第17章 诡医(1/2)

王福一行人狼狈逃回镇子,带来的不仅仅是“陈老鬼拒礼立威”的消息,更是一种深入骨髓的恐惧。

那胖管家煞白的脸色和语无伦次的描述,将陈平安小院描绘成了一个生人勿近、有红衣厉鬼坐镇的绝凶之地。

消息如同投入死水潭的石子,在青牛镇狭窄的街巷间迅速漾开,激起的却不是涟漪,而是无声的惊涛。

镇民们看陈平安那座破旧祖宅的眼神,彻底变了。

以往是混杂着厌恶、怜悯和一丝幸灾乐祸,如今则只剩下纯粹的恐惧和深深的敬畏。

路上若是远远瞧见那个拄着木棍、看似年轻十岁,头发也不在花白,腰背已经挺直了的身影,人们会立刻低下头,屏住呼吸,加快脚步绕道而行,仿佛多看一眼都会招来不测。

连平日里最是嚣张的泼皮无赖,也绝不敢再靠近镇西头那片区域半步。

“诡老头”陈平安的名号,不再仅仅是戏谑和蔑称,而是成了一个带着血腥气和阴冷寒意的禁忌。

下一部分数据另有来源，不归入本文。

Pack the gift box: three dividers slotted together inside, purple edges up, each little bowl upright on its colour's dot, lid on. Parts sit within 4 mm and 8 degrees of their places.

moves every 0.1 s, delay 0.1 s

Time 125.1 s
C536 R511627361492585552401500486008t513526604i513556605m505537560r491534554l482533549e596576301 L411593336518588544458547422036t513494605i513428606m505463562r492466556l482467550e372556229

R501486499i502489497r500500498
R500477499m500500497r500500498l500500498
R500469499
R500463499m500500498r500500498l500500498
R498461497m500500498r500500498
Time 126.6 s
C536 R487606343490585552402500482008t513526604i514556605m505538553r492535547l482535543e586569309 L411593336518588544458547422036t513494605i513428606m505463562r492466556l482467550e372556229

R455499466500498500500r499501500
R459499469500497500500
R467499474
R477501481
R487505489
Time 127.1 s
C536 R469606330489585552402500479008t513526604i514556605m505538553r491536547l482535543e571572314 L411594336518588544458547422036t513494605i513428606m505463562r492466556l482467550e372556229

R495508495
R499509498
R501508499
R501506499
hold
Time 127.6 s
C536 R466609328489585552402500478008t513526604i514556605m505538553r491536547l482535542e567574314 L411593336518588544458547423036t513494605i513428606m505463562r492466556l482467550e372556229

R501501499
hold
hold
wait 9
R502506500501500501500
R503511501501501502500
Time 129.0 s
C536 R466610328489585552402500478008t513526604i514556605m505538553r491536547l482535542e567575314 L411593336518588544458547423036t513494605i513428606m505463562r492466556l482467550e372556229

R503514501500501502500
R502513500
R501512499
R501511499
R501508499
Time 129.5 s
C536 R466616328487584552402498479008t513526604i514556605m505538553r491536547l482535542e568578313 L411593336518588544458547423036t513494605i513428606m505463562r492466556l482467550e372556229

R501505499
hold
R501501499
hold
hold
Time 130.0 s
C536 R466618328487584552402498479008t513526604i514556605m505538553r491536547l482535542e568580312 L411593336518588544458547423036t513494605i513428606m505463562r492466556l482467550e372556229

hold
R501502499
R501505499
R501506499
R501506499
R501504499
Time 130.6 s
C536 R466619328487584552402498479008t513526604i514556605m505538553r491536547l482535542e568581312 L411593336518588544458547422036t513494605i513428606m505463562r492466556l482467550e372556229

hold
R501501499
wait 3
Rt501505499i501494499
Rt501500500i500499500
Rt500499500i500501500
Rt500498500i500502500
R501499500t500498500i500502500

一种新的、畸形的秩序,在无声无息中建立起来——以那座破宅为中心,划出了一片无形的禁区。

陈平安对这种变化心知肚明,却也乐得清静。

他需要时间,需要安静的环境来消化暴涨的修为,来熟悉《玄阴锻体术》的运转,来揣摩如何与屋内那位愈发莫测的“妻子”相处。

小院内,倒是多了几分难得的生气。

每日清晨,炊烟准时升起,虽然依旧是粗茶淡饭,但总算有了几分“家”的烟火气。

陈平安大部分时间都待在院中修炼。

淬体五重的修为让他气血旺盛,感官也敏锐了许多。

他尝试着更精细地引导体内那丝阴寒气流,按照《玄阴锻体术》的图谱,模拟那几个粗浅的招式动作。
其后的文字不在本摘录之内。